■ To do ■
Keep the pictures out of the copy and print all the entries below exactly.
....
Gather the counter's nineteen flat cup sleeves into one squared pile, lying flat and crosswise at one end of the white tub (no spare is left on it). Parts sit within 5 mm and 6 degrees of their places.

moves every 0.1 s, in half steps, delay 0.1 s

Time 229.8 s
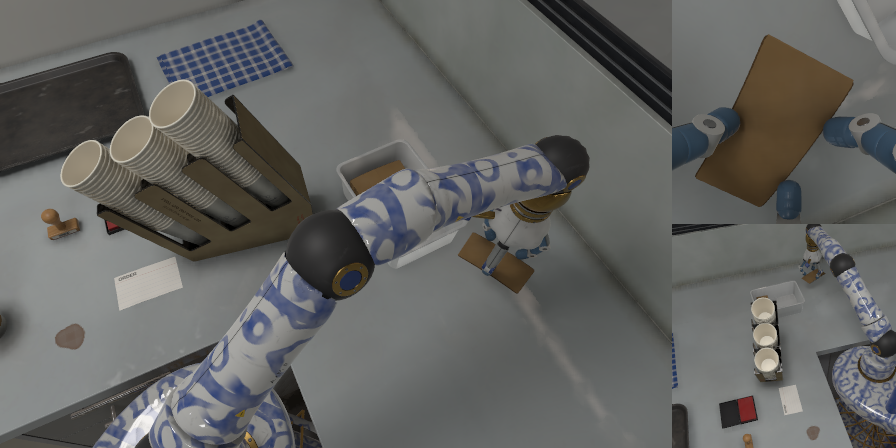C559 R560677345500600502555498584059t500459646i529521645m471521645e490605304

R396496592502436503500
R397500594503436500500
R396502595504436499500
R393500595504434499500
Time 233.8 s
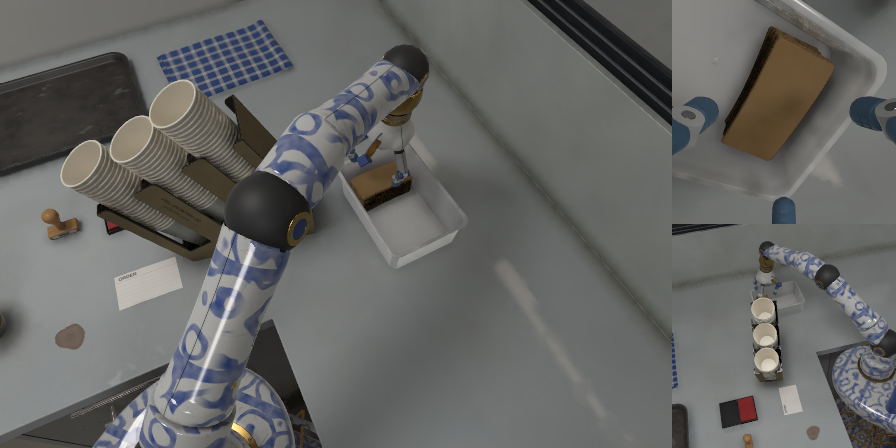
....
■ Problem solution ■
Gather the counter's nineteen flat cup sleeves into one squared pile, lying flat and crosswise at one end of the white tub (no spare is left on it). Parts sit within 5 mm and 6 degrees of their places.

moves every 0.1 s, in half steps, delay 0.1 s

Time 229.8 s
C559 R560677345500600502555498584059t500459646i529521645m471521645e490605304

R396496592502436503500
R397500594503436500500
R396502595504436499500
R393500595504434499500
Time 233.8 s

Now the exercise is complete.